In the distribution industry, change is the only constant. Integration with suppliers and customers is the best way to predict and prepare for it.
By Wally York, vice president of marketing
Pioneer-Standard
Electronics, Inc. Industrial Electronics Division
Electronic Component News magazine
Distribution is a notoriously cyclical industry. When the economy turns down, distributors are disproportionately affected as customers immediately stop ordering new components and cancel existing orders. Predictably, inventories build up and distributors find themselves carrying a glut of components. Distributors must discover the reasons these cycles occur, so the industry can identify strategies for anticipating, preparing for, and mitigating both downturns and upswings.
Most distributors are today coping with a very traditional glut. It’s not a new situation, and no one is particularly surprised. With apologies to the first President Bush, there’s no voodoo at work: we all recognized that the Internet economy is a roller coaster. Distributors, like many other industries, rode it up when times were good, and we’re riding it down on the other side of the bubble. If anyone in the industry is expressing legitimate surprise, it’s surprise at the relative swiftness with which this bubble popped and its commensurate glut arrived. But, if distributors are, in some sense, in the possession of the tools of their own destruction, they also possess the tools and capabilities to resolve some of the most challenging issues related to the cyclical economy.
Too many businesses blame a single cause for their inventory glut. The truth is far more complex, and far more difficult to admit for advocates of the “New Economy.” The New Economy is real – computers and communications have, indeed, enhanced the productivity of employees around the world. But the New Economy won’t make business cycles disappear – it will make them faster and more ferocious, for distributors and everyone else.
The Internet economy is based on the concept that more people have more access to more information and more avenues to act on what they learn. Conveniently enough, distributors consistently tell their customers and suppliers that is the recipe for effective supply chain management (SCM), their best strategy for dealing with business cycles.
The current downturn proves the truth of the New Economy: every economic variable is now much more liquid than it ever was before. When things start looking bad, it’s easy to shift investments, transfer production, shut down operations, and lay off employees. Those decisions are even easier because it’s just as simple to do the opposite when things start looking up – money flows around the globe in the blink of an eye, production ramps up at increasingly flexible manufacturers, people move from one place to another or telecommute with ease. The cycles remain – they just come faster and faster.
Distributors are not doomed to this fate if they will only practice what they preach: integration and collaboration.
The same eBusiness technologies that created the New Economy enable tighter integration and enhanced collaboration among distributors and their suppliers and customers. At Pioneer-Standard, we recognize and embrace the traditional strategy of SCM. At the same time, we’ve extended the practices of SCM to the other half of the equation – demand chain management. Demand chain management complements SCM by delivering a fully integrated view of component supply from the earliest stage of the product design cycle all the way through production. Both demand and supply chain management leverage New Economy technologies to forge closer and increasingly automated ties among electronics distributors, manufacturers, and suppliers.

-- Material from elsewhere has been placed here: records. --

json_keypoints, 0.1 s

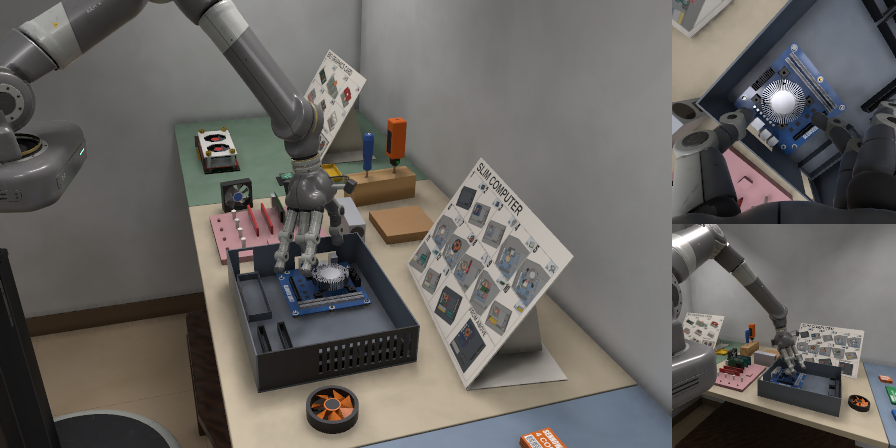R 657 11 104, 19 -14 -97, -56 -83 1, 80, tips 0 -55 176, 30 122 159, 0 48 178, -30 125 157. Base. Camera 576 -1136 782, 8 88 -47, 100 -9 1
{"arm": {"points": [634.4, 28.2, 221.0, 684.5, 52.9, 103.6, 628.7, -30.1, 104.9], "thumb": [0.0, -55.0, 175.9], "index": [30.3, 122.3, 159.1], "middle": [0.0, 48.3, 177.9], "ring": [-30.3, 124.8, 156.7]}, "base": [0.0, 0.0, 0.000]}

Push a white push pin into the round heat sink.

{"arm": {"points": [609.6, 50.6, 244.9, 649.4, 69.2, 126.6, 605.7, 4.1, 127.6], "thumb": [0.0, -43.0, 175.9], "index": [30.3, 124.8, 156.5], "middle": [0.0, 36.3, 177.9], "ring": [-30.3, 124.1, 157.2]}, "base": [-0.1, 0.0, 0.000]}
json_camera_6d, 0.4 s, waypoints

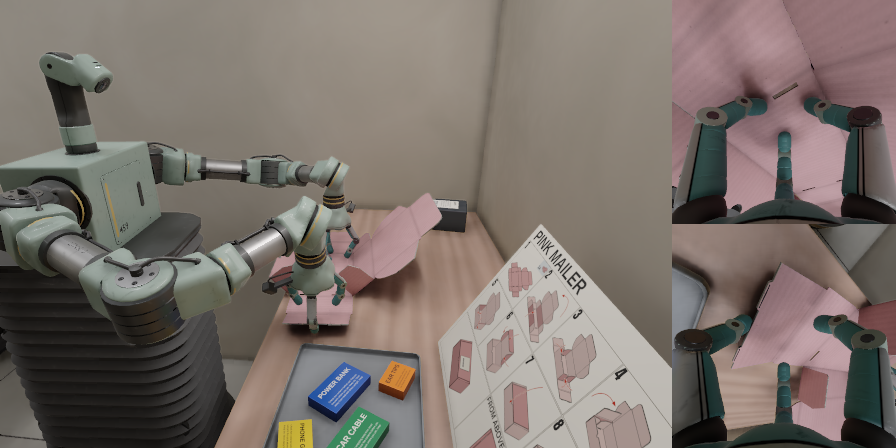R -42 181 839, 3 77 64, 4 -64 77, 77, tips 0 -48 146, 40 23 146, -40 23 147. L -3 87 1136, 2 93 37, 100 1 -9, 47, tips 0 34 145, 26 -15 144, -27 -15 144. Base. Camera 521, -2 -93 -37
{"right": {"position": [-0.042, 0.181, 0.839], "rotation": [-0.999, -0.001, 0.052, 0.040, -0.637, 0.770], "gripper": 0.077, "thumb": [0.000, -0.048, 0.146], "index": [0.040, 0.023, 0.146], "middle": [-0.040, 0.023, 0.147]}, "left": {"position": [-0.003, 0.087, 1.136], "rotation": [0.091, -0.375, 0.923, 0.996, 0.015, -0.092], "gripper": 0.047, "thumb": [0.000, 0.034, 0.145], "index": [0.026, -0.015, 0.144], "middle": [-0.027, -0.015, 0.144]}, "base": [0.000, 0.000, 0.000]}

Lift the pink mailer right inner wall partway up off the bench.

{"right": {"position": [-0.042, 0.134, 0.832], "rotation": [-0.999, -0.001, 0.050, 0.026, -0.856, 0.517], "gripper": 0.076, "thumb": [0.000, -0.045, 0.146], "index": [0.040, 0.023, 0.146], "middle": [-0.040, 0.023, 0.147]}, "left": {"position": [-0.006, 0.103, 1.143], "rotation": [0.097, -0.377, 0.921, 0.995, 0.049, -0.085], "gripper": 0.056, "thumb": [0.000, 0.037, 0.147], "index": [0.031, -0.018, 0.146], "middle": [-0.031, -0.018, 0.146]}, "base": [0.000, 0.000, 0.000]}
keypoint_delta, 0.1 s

Effective supply and demand chain management eliminates inefficiencies by fostering earlier, more consistent integration and collaboration from the beginning to the end of design, engineering, and production processes. Deploying the most advanced eBusiness systems, engineers, purchasing managers, distributors, manufacturers, and suppliers can leverage highly automated demand and supply chain management tools to improve designs, reduce costs, and accelerate time to market.
The integration enabled by demand and supply chain
management technologies presents an important benefit to distributors. Collaboration among all parties in the
manufacturing process generates better information for everyone – including
distributors. Better information enables
better decisions and better forecasting.
In other words, the natural
by-product of the most efficient possible integration and collaboration along
the chain of production is precisely the information that distributors need to
predict and prepare for the natural cycles of business that drive inventory
gluts and constrictions.
Distributors are uniquely qualified to deliver the
benefits of demand and supply chain management – and to derive the information
they need to adapt to economic changes.
By definition, distributors are the pivotal link between buyer and
seller, and have built a core competency based on using information to identify
and eliminate inefficiencies throughout the production process.
Distributors have invested considerable resources to convince the industry we aren’t just static middlemen. An inventory glut is precisely the wrong time to turn back the clock by throwing up our hands or assigning blame. Distributors can’t afford to merely react. As we changed the industry by adding value to distribution services, we must proactively apply the same tools and the same technologies to more tightly integrate the demand and supply chains, and better anticipate future demand.
The more value distributors add to both ends of the production chain, the more manufacturers and suppliers can optimize their productivity and efficiency, shorten time-to-market, and enhance their bottom lines. At the same time distributors are adding value, we’re also able to distinguish and analyze the information necessary to make better decisions and smooth the gluts as well as the constrictions in our inventories.